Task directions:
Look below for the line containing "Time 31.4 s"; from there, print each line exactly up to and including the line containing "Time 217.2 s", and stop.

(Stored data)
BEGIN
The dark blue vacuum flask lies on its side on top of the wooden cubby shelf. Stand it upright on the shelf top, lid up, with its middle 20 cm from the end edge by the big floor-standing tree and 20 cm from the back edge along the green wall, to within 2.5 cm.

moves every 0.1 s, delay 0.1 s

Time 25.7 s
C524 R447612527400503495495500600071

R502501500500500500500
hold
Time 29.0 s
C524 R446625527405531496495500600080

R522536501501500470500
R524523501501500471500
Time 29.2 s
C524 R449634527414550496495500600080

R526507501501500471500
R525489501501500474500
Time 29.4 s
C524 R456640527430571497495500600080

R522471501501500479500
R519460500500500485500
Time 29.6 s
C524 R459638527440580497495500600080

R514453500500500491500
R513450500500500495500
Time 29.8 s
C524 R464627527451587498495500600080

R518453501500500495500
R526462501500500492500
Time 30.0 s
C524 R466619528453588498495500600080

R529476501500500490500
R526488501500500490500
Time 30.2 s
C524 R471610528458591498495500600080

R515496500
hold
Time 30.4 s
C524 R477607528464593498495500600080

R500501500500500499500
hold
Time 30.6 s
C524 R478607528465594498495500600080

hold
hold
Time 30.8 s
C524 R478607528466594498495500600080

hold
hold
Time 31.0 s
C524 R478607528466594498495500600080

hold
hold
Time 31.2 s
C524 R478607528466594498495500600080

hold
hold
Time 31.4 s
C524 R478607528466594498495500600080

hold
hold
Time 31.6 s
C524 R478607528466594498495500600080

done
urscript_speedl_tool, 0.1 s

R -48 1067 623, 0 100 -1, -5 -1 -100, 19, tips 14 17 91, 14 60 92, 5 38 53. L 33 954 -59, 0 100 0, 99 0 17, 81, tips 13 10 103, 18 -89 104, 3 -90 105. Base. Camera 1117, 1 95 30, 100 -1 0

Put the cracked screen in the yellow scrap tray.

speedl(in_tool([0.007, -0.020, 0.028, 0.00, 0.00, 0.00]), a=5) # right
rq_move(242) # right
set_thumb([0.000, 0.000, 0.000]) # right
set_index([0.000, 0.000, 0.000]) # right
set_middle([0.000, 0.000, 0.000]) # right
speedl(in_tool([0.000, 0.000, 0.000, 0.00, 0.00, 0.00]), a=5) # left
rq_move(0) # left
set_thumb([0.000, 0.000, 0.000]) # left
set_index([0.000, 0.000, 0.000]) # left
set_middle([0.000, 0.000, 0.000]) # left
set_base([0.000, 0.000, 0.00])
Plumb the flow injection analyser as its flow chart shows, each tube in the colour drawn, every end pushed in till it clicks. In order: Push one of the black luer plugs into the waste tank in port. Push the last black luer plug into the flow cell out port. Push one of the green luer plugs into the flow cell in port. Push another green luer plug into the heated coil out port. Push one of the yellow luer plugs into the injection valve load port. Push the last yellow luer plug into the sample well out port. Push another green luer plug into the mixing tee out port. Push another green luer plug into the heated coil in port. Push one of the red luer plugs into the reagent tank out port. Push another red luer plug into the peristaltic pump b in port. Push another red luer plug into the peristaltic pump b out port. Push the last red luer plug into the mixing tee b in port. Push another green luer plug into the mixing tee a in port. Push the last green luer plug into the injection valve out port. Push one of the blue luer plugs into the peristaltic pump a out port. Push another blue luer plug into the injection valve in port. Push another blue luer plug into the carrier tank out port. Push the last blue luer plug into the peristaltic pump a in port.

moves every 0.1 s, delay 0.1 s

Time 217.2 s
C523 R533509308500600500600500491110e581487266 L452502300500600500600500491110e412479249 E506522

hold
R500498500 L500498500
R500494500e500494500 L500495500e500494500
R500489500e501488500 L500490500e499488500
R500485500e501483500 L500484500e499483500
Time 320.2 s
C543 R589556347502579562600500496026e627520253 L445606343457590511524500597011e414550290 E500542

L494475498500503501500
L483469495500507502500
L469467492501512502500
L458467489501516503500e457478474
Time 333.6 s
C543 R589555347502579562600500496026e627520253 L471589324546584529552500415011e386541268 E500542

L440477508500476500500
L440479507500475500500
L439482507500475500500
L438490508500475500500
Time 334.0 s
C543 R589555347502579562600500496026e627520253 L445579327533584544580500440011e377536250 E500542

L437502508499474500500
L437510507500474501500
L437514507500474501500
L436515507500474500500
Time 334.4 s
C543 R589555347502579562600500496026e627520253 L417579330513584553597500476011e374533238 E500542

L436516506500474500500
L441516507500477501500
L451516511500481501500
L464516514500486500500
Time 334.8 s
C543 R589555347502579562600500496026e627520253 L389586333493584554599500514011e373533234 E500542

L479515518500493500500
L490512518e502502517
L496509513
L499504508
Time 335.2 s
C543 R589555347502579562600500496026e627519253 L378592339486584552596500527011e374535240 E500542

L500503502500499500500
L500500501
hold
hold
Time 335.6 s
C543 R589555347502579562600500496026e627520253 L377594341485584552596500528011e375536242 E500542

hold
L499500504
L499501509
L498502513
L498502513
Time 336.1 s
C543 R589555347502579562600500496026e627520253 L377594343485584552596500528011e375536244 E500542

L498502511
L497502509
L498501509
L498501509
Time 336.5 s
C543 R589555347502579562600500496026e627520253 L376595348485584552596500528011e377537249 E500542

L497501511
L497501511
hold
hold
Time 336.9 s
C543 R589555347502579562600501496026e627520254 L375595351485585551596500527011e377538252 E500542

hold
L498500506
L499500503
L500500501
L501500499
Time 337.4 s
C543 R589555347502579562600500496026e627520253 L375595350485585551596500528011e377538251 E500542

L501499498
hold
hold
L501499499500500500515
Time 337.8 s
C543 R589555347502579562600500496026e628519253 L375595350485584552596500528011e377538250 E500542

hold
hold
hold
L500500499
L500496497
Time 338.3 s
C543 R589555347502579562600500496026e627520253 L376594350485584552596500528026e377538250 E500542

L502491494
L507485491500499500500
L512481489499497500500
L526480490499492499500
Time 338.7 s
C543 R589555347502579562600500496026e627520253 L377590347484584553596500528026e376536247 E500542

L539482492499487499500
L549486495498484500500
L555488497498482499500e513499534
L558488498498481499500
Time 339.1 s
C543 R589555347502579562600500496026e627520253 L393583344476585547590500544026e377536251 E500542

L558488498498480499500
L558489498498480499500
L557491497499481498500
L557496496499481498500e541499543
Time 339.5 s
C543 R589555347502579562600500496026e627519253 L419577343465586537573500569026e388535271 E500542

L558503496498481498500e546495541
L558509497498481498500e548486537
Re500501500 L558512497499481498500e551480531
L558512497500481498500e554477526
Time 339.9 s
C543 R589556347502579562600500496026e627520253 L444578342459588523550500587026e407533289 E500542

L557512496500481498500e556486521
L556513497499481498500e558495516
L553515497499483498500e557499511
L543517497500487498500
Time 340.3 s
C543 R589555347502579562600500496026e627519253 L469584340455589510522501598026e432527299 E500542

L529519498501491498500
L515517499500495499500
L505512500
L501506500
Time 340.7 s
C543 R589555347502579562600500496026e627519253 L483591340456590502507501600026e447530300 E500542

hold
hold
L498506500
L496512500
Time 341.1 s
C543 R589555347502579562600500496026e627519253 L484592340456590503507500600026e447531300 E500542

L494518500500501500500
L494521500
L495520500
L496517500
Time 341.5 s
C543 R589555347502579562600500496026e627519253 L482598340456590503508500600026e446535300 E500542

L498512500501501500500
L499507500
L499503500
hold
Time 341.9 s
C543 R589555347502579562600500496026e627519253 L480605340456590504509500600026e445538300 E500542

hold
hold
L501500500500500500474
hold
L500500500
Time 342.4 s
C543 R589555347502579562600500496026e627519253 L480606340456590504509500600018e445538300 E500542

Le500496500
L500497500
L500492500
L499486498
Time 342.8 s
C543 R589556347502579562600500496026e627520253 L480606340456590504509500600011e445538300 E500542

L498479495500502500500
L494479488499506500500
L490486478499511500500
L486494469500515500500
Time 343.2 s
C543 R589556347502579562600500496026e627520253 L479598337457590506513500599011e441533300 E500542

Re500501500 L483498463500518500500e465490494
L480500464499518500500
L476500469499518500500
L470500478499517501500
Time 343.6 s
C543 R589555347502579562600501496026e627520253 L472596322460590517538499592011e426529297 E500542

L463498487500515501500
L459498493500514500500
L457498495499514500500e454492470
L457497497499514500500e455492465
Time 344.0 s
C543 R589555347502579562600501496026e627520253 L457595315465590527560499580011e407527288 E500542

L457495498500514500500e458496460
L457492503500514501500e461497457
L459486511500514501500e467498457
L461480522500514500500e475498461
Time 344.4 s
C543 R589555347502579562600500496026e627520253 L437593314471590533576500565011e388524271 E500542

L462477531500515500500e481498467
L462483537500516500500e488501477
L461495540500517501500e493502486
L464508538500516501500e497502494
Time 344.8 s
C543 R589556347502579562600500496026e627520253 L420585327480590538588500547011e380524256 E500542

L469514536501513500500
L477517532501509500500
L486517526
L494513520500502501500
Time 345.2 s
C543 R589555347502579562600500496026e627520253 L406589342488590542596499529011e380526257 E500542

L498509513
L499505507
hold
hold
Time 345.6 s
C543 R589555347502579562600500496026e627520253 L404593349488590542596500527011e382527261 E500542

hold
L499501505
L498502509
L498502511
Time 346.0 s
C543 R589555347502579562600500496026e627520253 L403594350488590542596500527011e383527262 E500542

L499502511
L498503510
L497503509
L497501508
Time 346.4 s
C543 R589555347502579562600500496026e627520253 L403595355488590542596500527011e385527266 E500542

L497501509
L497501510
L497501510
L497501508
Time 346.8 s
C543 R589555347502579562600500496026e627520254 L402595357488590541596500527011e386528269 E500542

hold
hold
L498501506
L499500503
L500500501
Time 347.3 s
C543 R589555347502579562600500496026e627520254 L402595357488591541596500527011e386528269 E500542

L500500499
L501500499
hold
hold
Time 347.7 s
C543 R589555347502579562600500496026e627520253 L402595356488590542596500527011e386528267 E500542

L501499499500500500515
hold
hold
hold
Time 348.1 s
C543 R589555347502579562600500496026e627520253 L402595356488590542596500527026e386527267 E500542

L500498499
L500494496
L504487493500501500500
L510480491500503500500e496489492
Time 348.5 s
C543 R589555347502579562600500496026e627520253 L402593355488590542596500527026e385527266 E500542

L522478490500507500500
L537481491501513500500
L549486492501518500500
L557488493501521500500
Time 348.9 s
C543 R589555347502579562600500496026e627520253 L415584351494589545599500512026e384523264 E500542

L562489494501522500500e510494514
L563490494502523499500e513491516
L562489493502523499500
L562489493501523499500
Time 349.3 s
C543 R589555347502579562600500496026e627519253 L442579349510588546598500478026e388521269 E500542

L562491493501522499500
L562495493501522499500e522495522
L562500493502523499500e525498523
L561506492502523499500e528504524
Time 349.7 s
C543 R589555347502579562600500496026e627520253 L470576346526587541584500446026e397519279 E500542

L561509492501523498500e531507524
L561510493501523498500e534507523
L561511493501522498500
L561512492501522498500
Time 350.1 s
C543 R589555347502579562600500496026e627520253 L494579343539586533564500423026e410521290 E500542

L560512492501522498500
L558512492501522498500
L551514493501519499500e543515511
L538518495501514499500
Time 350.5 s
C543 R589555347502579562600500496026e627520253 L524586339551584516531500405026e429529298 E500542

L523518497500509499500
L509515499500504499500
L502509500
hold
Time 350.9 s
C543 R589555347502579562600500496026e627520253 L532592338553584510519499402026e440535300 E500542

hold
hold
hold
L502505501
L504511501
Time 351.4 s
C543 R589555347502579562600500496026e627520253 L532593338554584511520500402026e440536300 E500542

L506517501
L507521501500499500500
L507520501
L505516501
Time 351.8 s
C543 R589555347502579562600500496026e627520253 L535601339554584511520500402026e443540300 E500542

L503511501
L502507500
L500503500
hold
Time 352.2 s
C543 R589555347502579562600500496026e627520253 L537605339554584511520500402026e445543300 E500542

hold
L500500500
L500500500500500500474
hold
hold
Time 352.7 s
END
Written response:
Time 31.4 s
C524 R478607528466594498495500600080

hold
hold
Time 31.6 s
C524 R478607528466594498495500600080

done
urscript_speedl_tool, 0.1 s

R -48 1067 623, 0 100 -1, -5 -1 -100, 19, tips 14 17 91, 14 60 92, 5 38 53. L 33 954 -59, 0 100 0, 99 0 17, 81, tips 13 10 103, 18 -89 104, 3 -90 105. Base. Camera 1117, 1 95 30, 100 -1 0

Put the cracked screen in the yellow scrap tray.

speedl(in_tool([0.007, -0.020, 0.028, 0.00, 0.00, 0.00]), a=5) # right
rq_move(242) # right
set_thumb([0.000, 0.000, 0.000]) # right
set_index([0.000, 0.000, 0.000]) # right
set_middle([0.000, 0.000, 0.000]) # right
speedl(in_tool([0.000, 0.000, 0.000, 0.00, 0.00, 0.00]), a=5) # left
rq_move(0) # left
set_thumb([0.000, 0.000, 0.000]) # left
set_index([0.000, 0.000, 0.000]) # left
set_middle([0.000, 0.000, 0.000]) # left
set_base([0.000, 0.000, 0.00])
Plumb the flow injection analyser as its flow chart shows, each tube in the colour drawn, every end pushed in till it clicks. In order: Push one of the black luer plugs into the waste tank in port. Push the last black luer plug into the flow cell out port. Push one of the green luer plugs into the flow cell in port. Push another green luer plug into the heated coil out port. Push one of the yellow luer plugs into the injection valve load port. Push the last yellow luer plug into the sample well out port. Push another green luer plug into the mixing tee out port. Push another green luer plug into the heated coil in port. Push one of the red luer plugs into the reagent tank out port. Push another red luer plug into the peristaltic pump b in port. Push another red luer plug into the peristaltic pump b out port. Push the last red luer plug into the mixing tee b in port. Push another green luer plug into the mixing tee a in port. Push the last green luer plug into the injection valve out port. Push one of the blue luer plugs into the peristaltic pump a out port. Push another blue luer plug into the injection valve in port. Push another blue luer plug into the carrier tank out port. Push the last blue luer plug into the peristaltic pump a in port.

moves every 0.1 s, delay 0.1 s

Time 217.2 s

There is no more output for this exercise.